Once the defined, we can query Customer
like:
SELECT name, consumption FROM Customer
About MANY_TO_MANY relationship
Wren Engine strives to preserve the original characteristics of every model. The number of rows won’t be changed, and the filter condition won’t be altered. To achieve this purpose, we only allow the TO_MANY
relationship to be used with aggregation and grouped by the primary key.
However, we have no way to handle MANY_TO_MANY
. When a MANY_TO_MANY
relationship is used, the row count of its owner model will increase. This is why Wren Engine does not support MANY_TO_MANY
.
How Relationship Works
The model is implemented by CTE. Wren Engine will made up the calculated field and required JOIN condition in the CTE when a MDL is deployed.
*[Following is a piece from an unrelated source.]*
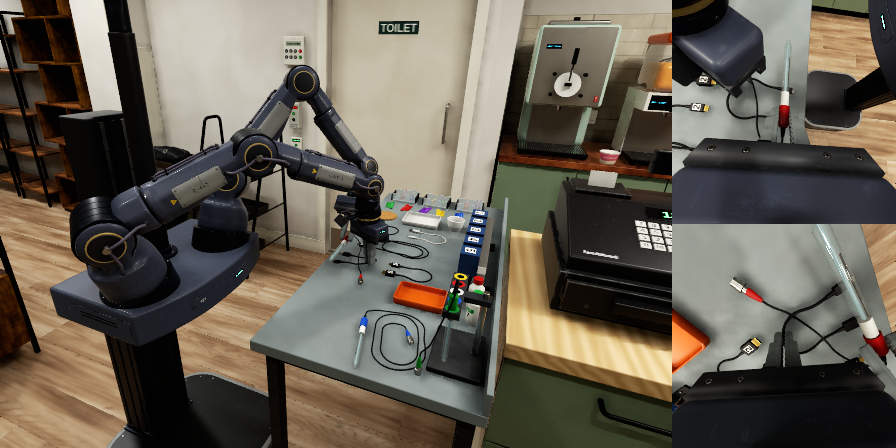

Let’s see the generated SQL of selecting customer_name
in Orders
wrenai=> select orderkey, customer_name from Orders;
WITH
"Customer" AS (
SELECT
"Customer"."custkey" "custkey"
, "Customer"."name" "name"
FROM
(
SELECT
c_custkey "custkey"
, c_name "name"
FROM
"memory"."tpch"."customer" "Customer"
) "Customer"
)
, "Orders" AS (
SELECT
"Orders"."orderkey" "orderkey"
, "Orders"."custkey" "custkey"
, "Orders"."totalprice" "totalprice"
, "Orders"."orderdate" "orderdate"
, "Orders_relationsub"."customer_name" "customer_name"
FROM
((
SELECT
o_orderkey "orderkey"
, o_custkey "custkey"
, o_totalprice "totalprice"
, o_orderdate "orderdate"
FROM
"memory"."tpch"."orders" "Orders"
) "Orders"
LEFT JOIN (
SELECT
"Orders"."orderkey"
, "Customer"."name" "customer_name"
FROM
((
SELECT
o_orderkey "orderkey"
, o_custkey "custkey"
, o_totalprice "totalprice"
, o_orderdate "orderdate"
FROM
"memory"."tpch"."orders" "Orders"
) "Orders"
LEFT JOIN "Customer" ON ("Orders"."custkey" = "Customer"."custkey"))
) "Orders_relationsub" ON ("Orders"."orderkey" = "Orders_relationsub"."orderkey"))
)
SELECT
orderkey
, customer_name
FROM
Orders
In the Orders
CTE, we can find that it contains a JOIN to access the column name
from Customer
. The user can use customer_name
like a normal column.
How about TO_MANY
? Let’s see the generated SQL of consumption
in Customer
.
WITH
"Orders" AS (
SELECT
"Orders"."orderkey" "orderkey"
, "Orders"."custkey" "custkey"
, "Orders"."orderstatus" "orderstatus"
, "Orders"."totalprice" "totalprice"
, "Orders"."orderdate" "orderdate"
FROM
(
SELECT
o_orderkey "orderkey"
, o_custkey "custkey"
, o_orderstatus "orderstatus"
, o_totalprice "totalprice"
, o_orderdate "orderdate"
FROM
"memory"."tpch"."orders" "Orders"
) "Orders"
)
, "Customer" AS (
SELECT
"Customer"."custkey" "custkey"
, "Customer"."name" "name"
, "consumption"."consumption" "consumption"
FROM
((
SELECT
c_custkey "custkey"
, c_name "name"
FROM
"memory"."tpch"."customer" "Customer"
) "Customer"
LEFT JOIN (
SELECT
"Customer"."custkey"
, sum("Orders"."totalprice") "consumption"
FROM
((
SELECT
c_custkey "custkey"
, c_name "name"
FROM
"memory"."tpch"."customer" "Customer"
) "Customer"
LEFT JOIN "Orders" ON ("Orders"."custkey" = "Customer"."custkey"))
GROUP BY 1
) "consumption" ON ("Customer"."custkey" = "consumption"."custkey"))
)
SELECT
name
, consumption
FROM
Customer
It’s easy to find the JOIN part in the Customer
CTE is different from the part of customer_name
in Orders
. It’s an aggregation query which sums the totalprice
in Orders
and groups by the primary key of Customer
, custkey
.
The implementation is simple; however, it has a limitation: Cycling Relationship.
As we discussed, both the model implementation and the relationship are managed by CTE. The Wren Engine dynamically generates the SQL. However, CTE requires a sequential ordering; it can only access CTEs that appear before it.
Think about this case:
SELECT o.customer_name, c.consumption
FROM Customer c JOIN Orders o ON o.custkey = c.custkey
It uses both customer_name
and consumption
in SQL. How does the Wren Engine sort CTEs? Understanding this will allow us to determine that the topology of the CTEs is a Directed Acyclic Graph (DAG). If you receive the error message regarding cycling relationships, check whether the selected items create a dependency cycle or not.